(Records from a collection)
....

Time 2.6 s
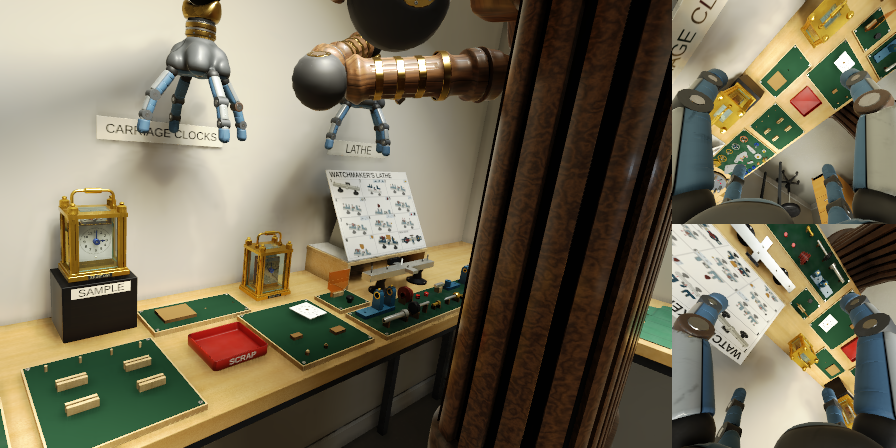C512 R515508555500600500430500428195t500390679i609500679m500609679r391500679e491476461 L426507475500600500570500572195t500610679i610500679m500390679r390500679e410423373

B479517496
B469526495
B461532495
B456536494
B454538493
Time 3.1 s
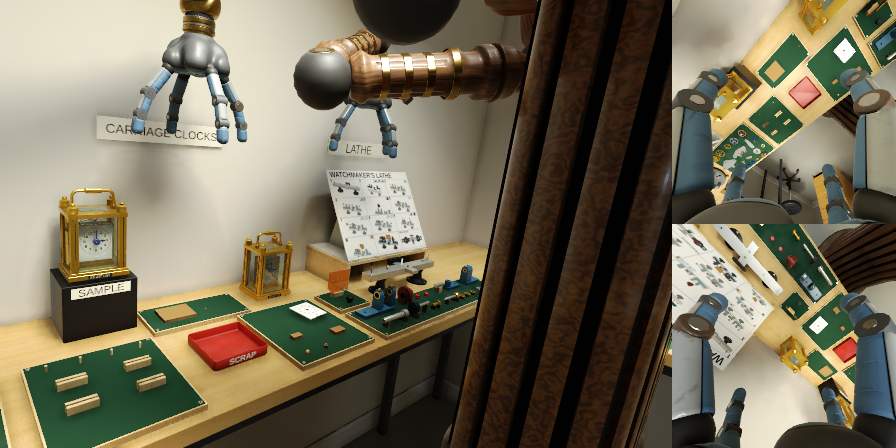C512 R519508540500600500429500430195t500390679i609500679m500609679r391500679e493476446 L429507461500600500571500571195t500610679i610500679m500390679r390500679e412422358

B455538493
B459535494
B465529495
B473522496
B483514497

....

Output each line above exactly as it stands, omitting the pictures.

Time 2.6 s
C512 R515508555500600500430500428195t500390679i609500679m500609679r391500679e491476461 L426507475500600500570500572195t500610679i610500679m500390679r390500679e410423373

B479517496
B469526495
B461532495
B456536494
B454538493
Time 3.1 s
C512 R519508540500600500429500430195t500390679i609500679m500609679r391500679e493476446 L429507461500600500571500571195t500610679i610500679m500390679r390500679e412422358

B455538493
B459535494
B465529495
B473522496
B483514497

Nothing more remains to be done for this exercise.